Renewal application (subsequent acute coronary syndrome) from any relevant practitioner. Approvals valid for 12 months for applications meeting the following criteria:

Either:

  1. Patient has been diagnosed with ST-elevation acute coronary syndrome in the last 24 hours and fibrinolytic therapy has not been given in the last 24 hours and is not planned; or
  2. Both:
    1. Patient has been diagnosed with non-ST-elevation acute coronary syndrome within the previous 24 hours and fibrinolytic therapy has not been given in the last 24 hours and is not planned; and
    2. At least two of the following:
      1. ST-segment changes on ECG, indicating ischemia;
      2. a positive test of a biomarker indicating myocardial necrosis; and/or
      3. at least one of the following: age > 60 years, previous coronary event, previous cerebrovascular event, diabetes mellitus, peripheral arterial disease, and/or chronic renal dysfunction.
  • Ticagrelor would be subject to indication restrictions in Part II of Section H similar to the Special Authority criteria set out above from 1 July 2013, as part of PHARMAC’s work on hospital medicines;
  • Confidential pricing arrangements would apply to Brilinta in the form of annual expenditure caps, above which rebates would apply.

Background

Ticagrelor is an antiplatelet agent indicated for the prevention of atherothrombotic events in patients with acute coronary syndromes.

Ticagrelor has been reviewed by PTAC and the Cardiovascular Subcommittee of PTAC. PTAC recommended that it be funded with a low priority for a six month course, restricted by Special Authority criteria (similar to that proposed above) to patients with ST-elevation and non-ST-elevation acute coronary syndromes.

PTAC considered that, based on the clinical evidence, the majority of the benefit from ticagrelor treatment is obtained within the first 6 months; therefore, it would be most cost-effective to restrict ticagrelor to 6 months of treatment.

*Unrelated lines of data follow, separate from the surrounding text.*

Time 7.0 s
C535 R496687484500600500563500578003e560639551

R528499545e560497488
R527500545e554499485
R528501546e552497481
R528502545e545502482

This proposal is for 12 months of treatment with ticagrelor because concerns about its cost-effectiveness have been addressed via commercial arrangements in this provisional agreement with Astra Zeneca.

Details of PHARMAC’s assessment of the application to date, along with minutes from PTAC and Cardiovascular Subcommittee meetings, can be found in PHARMAC’s Application Tracker.